EDITORIALE

Dai palazzi alle piazze

Nandino Capovilla (Coordinatore nazionale Pax Christi Italia)

“Lui ha chiuso i suoi occhi e noi li stiamo aprendo!”. Nella voce ferma di una donna tunisina che in piazza sventola la bandiera di un sogno di libertà sembrato a lungo impossibile, il mondo può leggere molto più di ciò che i commentatori ci hanno comunicato con i titoli di un’esplosione popolare che sta contagiando tutto il mondo arabo. Si rivolge al presidente in fuga Ben Ali, ma sembra parlare di tutti i dittatori del mondo. Quella donna sconosciuta è voce di una consapevolezza che, come brace, cova nei sotterranei di ogni potere oppressivo: i potenti prima o poi restano accecati dalla loro stessa cecità.
Se migliaia di piedi tunisini – ritmando il passo di dieci milioni di cittadini – sono scesi in piazza, in poche ore altrettanto hanno scalpitato quelli degli ottanta milioni di egiziani assistendo alla marcia di uomini e donne sospinti dal vento della nonviolenza: ciò vuol dire che quei piedi d’argilla che la Bibbia descrive come piedistallo degli imperi, sono davvero granitici e fragilissimi nello stesso tempo (Daniele 2). “Una statua enorme di straordinario splendore” con la testa d’oro, il petto e le braccia d’argento, il ventre e le cosce di ferro e i piedi in parte di ferro e in parte di creta, rappresentava il grande Nabucodonosor, re di Babilonia. Uno splendore e una ricchezza che allora era evidente nell’oro e nell’argento, oggi va riconosciuta nelle armi più sofisticate e potenti.
Queste proteste sono un messaggio forte a tutti coloro che, dall’Egitto alla Palestina sotto occupazione israeliana, si illudevano di procedere indisturbati in eterno. Ma è anche un messaggio indiretto alla comunità internazionale che ha, per troppo tempo, coperto questi crimini, pesanti come i 700 chilometri di muro dell’apartheid in terra palestinese, ma fragili come le risoluzioni Onu mai rispettate da quella potenza militare che si autodefinisce “unica democrazia in Medio Oriente”.

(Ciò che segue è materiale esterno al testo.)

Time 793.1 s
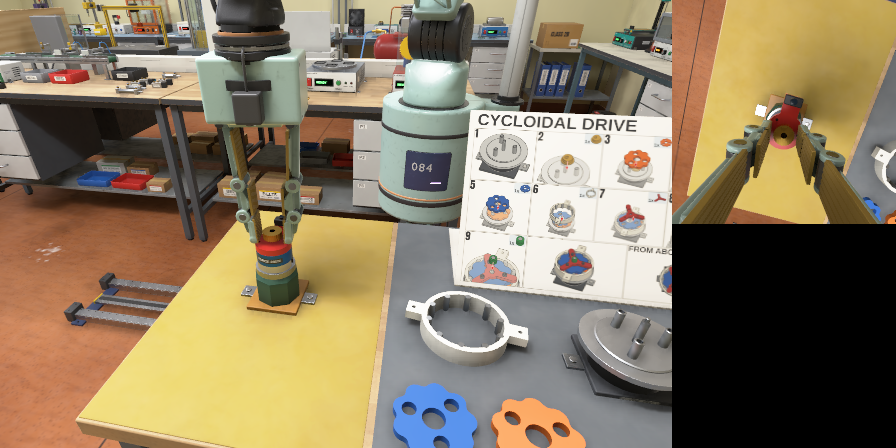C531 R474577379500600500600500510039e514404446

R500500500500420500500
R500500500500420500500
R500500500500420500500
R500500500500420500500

È fin troppo evidente quanto l’ipocrisia dei potenti si assomigli a ogni latitudine e alimenti se stessa per difendere costantemente gli interessi del più forte a scapito dei diritti e della legalità.

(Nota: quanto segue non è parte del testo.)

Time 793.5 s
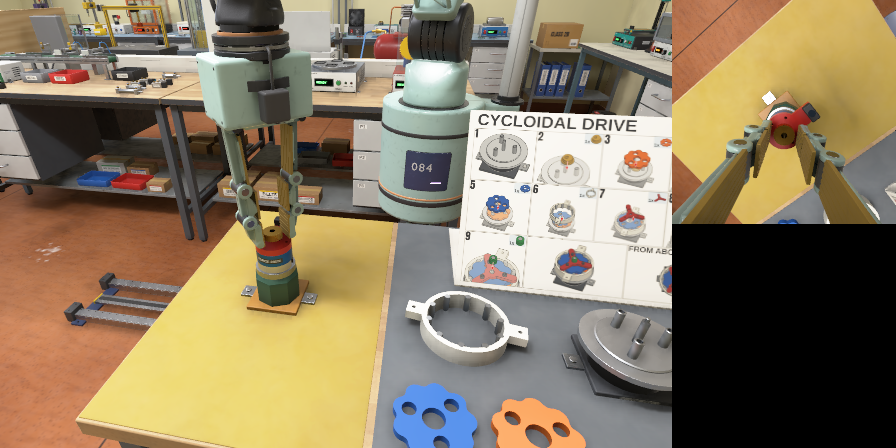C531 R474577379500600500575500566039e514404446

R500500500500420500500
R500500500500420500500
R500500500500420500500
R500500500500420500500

In Oriente come in Occidente siamo ormai assuefatti all’irresponsabile condotta di leader diventati moderni dittatori attraverso le televisioni e i commerci di armi e droga, senza neppure il pudore di riconoscere le costanti violazioni dei diritti umani e la trasgressione delle leggi internazionali accettate come prezzo necessario.
Le telecamere passano dalle stanze oscure dei palazzi dei potenti alle piazze in fermento dei popoli in attesa di liberazione.
Il profeta biblico direbbe che la debolezza dell’enorme statua di ogni potere assoluto sta nei suoi stessi piedi, di ferro e argilla, perché “il ferro non si amalgama con l’argilla” e prima o poi tutte le inconciliabili alleanze, i patti con i poteri mafiosi e purtroppo anche con quelli religiosi, finiscono col crollare su se stessi.
E così l’imbarazzo e lo sconcerto degli italiani per il livello di immorale depravazione raggiunto dai vertici istituzionali e ostinatamente difeso da un esercito di politici corrotti, si misura ogni giorno nelle notizie del telegiornale, dove alle piazze dei popoli altri si alternano i palazzi dei nostri potenti ammorbati dalla puzza della prostituzione di Stato, in sedi istituzionali diventate case di appuntamento.
Un nuovo risveglio dei movimenti per i diritti civili sembra rafforzarsi anche in Italia. Un sussulto di popolo che, dopo anni di dittatura mediatica, si rafforza nelle battaglie per i beni comuni.
Alla comunità ecclesiale il compito di riconoscere questi segni dei tempi, liberandosi una buona volta dalla condiscendenza ammiccante e dal timore di calpestare i piedi del Nabucodonosor di turno.